The application of oral fluid as a diagnostic based offers advantages over serum for the purpose of monitoring PRRSV infection in the farm by using ELISA. Advantages include the simple and noninvasive methodology needed. This is because oral fluid collection does not require restraining and can be done easily by trained personnel because of the natural behaviors of pigs to chew anything in their surroundings. This will greatly improve the welfare of the animals and will not affect their productivity due to stress during handling. In addition, oral fluid samplings can also be done more frequently over a short time interval that facilitates ongoing disease monitoring.

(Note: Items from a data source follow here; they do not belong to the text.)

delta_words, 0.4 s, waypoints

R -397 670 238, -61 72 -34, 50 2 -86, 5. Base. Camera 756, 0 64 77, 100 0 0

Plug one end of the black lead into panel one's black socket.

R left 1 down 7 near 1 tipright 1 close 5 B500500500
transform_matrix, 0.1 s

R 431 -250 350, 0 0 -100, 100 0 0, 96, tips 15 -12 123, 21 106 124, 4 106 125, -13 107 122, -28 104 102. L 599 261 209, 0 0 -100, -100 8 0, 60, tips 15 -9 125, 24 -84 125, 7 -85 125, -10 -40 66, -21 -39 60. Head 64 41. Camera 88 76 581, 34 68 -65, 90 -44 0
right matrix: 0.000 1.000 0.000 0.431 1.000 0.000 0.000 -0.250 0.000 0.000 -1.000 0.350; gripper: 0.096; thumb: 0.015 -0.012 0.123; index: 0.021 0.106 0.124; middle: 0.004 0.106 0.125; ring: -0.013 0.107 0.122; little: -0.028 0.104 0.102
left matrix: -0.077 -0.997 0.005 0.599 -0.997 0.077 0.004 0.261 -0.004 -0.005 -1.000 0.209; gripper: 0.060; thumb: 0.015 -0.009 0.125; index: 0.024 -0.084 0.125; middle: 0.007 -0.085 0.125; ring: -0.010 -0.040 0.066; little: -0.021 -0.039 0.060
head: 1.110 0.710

Therefore, it is highly beneficial if the application of oral fluid can be used more widely in the animals for disease monitoring, not only for PRRSV but also for other diseases as well such as swine influenza, classical swine fever (CSF), and porcine circovirus type 2 (PCV2) infection which cause huge economic loss to the farmers as well.

As a conclusion, oral fluid is a powerful tool to be used for the purpose of disease monitoring, and the data collected is crucial to improve health management in the herds. Thus, the author strongly suggested the usage of oral fluids for PRRS monitoring instead of serum samples in endemic farms.